Iran: Images From Beneath a Chador
The Hostage Crisis to the Iran-Iraq War (1980-1983)
In 1979, when Randy Hope Goodman was 24 years old and a recent graduate in sociology from Boston University, a group of Iranian college students (no older than she) forcibly took control of the American Embassy in Tehran, taking Americans hostage. Three months into the "hostage crisis", Goodman found herself in Iran as the photographer for a grassroots delegation of Americans invited by the Iranian students holding the hostages. The purpose of that delegation visit was to learn firsthand why the embassy was stormed and to discuss ways to resolve the conflict.
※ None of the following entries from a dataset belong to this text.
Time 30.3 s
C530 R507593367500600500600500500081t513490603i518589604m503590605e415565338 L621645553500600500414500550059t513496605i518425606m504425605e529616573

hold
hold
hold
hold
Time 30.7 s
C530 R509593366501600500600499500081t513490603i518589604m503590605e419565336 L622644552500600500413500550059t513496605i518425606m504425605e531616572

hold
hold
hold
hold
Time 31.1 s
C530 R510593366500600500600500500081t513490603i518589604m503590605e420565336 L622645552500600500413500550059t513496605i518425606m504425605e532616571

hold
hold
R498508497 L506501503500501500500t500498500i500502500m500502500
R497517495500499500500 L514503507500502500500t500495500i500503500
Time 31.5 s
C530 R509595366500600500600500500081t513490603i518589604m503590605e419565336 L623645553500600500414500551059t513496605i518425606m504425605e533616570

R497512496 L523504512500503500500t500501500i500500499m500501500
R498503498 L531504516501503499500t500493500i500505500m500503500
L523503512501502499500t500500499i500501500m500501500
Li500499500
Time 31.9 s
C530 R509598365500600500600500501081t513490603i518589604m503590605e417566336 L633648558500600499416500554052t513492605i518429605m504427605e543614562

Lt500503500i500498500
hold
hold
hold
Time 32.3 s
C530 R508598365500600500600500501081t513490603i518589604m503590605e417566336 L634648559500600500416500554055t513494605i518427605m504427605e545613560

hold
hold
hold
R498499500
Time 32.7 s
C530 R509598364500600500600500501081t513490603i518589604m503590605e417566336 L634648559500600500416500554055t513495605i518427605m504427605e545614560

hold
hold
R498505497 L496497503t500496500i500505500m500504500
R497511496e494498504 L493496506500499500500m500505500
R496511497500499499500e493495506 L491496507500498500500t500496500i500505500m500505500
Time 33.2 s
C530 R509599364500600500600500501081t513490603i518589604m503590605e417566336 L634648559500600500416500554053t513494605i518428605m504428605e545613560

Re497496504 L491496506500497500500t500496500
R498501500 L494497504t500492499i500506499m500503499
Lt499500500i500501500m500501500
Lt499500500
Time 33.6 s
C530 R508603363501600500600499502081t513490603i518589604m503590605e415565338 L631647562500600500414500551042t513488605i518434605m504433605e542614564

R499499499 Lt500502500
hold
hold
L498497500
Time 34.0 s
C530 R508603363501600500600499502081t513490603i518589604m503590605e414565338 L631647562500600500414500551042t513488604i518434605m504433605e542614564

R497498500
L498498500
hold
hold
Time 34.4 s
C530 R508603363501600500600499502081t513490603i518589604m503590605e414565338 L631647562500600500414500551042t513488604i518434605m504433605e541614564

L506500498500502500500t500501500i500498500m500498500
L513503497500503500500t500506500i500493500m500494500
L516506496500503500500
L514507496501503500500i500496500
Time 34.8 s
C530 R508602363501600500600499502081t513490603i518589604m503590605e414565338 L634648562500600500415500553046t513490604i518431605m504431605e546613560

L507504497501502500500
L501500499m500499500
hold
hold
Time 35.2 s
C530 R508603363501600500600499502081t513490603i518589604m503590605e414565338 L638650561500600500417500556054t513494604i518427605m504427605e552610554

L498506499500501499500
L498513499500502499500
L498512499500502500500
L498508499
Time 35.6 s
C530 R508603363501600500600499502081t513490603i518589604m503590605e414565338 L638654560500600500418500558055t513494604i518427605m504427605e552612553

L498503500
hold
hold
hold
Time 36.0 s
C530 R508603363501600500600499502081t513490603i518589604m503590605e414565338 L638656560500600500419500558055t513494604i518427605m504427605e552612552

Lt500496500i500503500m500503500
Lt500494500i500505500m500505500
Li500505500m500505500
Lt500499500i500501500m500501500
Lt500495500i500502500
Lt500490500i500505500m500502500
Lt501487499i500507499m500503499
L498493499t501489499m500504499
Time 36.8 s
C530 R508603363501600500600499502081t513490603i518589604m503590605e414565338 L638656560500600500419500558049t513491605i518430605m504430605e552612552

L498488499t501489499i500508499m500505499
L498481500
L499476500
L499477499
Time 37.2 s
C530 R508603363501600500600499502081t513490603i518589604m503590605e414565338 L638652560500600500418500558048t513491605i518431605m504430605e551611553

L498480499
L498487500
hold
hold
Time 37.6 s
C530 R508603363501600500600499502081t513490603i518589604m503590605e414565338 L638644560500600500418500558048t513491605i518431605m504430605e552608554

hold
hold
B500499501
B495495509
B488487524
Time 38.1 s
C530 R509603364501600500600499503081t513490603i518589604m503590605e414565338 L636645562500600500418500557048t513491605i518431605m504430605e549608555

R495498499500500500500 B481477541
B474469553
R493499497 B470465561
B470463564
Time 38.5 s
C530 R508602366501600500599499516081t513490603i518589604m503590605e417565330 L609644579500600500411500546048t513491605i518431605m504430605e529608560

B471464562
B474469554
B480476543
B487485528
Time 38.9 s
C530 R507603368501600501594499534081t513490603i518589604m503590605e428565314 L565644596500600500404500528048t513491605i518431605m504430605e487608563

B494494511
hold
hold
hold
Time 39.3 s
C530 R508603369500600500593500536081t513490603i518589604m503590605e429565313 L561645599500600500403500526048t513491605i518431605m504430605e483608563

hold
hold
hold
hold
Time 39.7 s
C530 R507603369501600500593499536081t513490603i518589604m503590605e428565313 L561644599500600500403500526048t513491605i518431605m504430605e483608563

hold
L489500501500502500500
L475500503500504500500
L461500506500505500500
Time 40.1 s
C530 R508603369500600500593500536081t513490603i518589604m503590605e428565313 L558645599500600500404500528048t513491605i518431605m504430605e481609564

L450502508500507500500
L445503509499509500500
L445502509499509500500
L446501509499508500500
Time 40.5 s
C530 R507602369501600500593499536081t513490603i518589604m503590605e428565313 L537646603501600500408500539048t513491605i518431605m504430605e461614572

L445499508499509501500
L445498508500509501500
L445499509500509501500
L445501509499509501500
This exhibit combines photographs taken during that first visit in 1980, with those from two subsequent visits. In '81, she and two colleagues were contracted by CBS-TV News to gather video and were the sole US media credentialed in Iran. Returning in '83 for Time magazine, she toured the Iran-Iraq war zone and had the exclusive opportunity to photograph Ayatollah Khomeini. Her moving photographs capture the spirit of those swept up in the wake of these momentous events: wives and fathers, soldiers and civilians, people whose lives were irrevocably changed by revolution, war and the establishment of the Islamic Republic of Iran.
While this is the first exhibit of her Iran work, Randy's photographs have been widely published in newspapers and magazines throughout the world including The New York Times, The Boston Globe, The L.A. Times, The Washington Post and in Egypt, France, Hong Kong, Great Britain, Libya, Italy and Spain.